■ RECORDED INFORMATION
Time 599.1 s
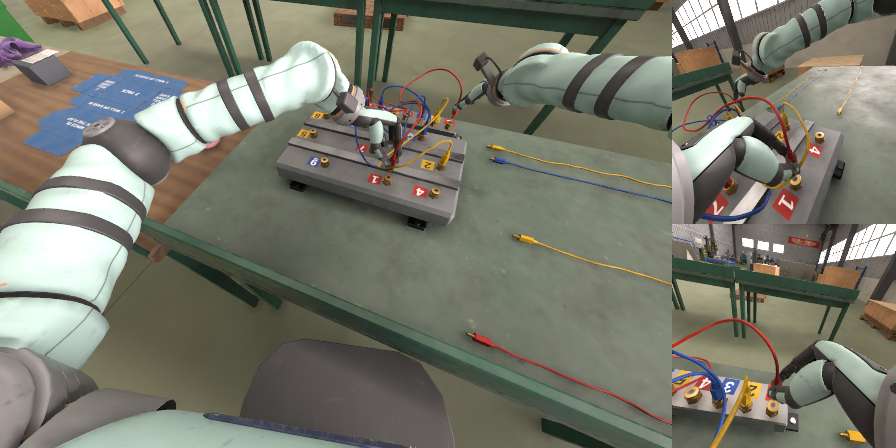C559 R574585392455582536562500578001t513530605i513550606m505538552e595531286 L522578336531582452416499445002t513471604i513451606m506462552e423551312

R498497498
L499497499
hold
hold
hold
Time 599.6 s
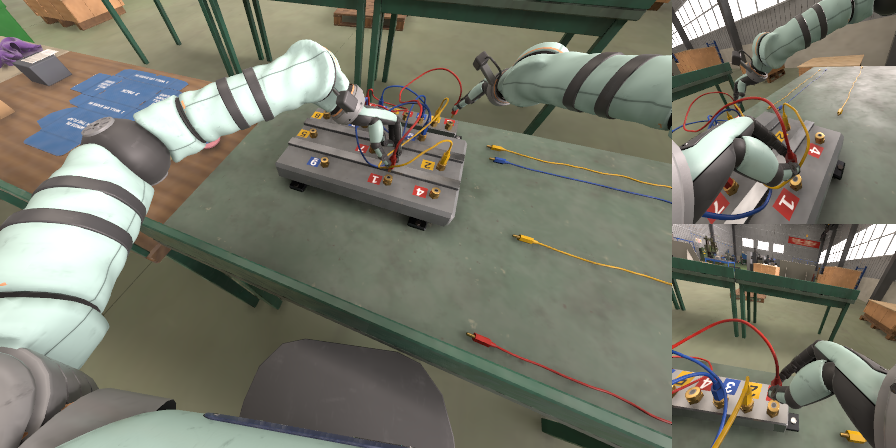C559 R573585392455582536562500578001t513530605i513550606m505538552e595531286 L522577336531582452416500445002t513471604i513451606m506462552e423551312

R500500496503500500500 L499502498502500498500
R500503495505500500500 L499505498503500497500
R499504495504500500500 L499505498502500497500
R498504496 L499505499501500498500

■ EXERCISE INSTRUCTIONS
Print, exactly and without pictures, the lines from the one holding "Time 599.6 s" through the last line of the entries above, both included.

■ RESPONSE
Time 599.6 s
C559 R573585392455582536562500578001t513530605i513550606m505538552e595531286 L522577336531582452416500445002t513471604i513451606m506462552e423551312

R500500496503500500500 L499502498502500498500
R500503495505500500500 L499505498503500497500
R499504495504500500500 L499505498502500497500
R498504496 L499505499501500498500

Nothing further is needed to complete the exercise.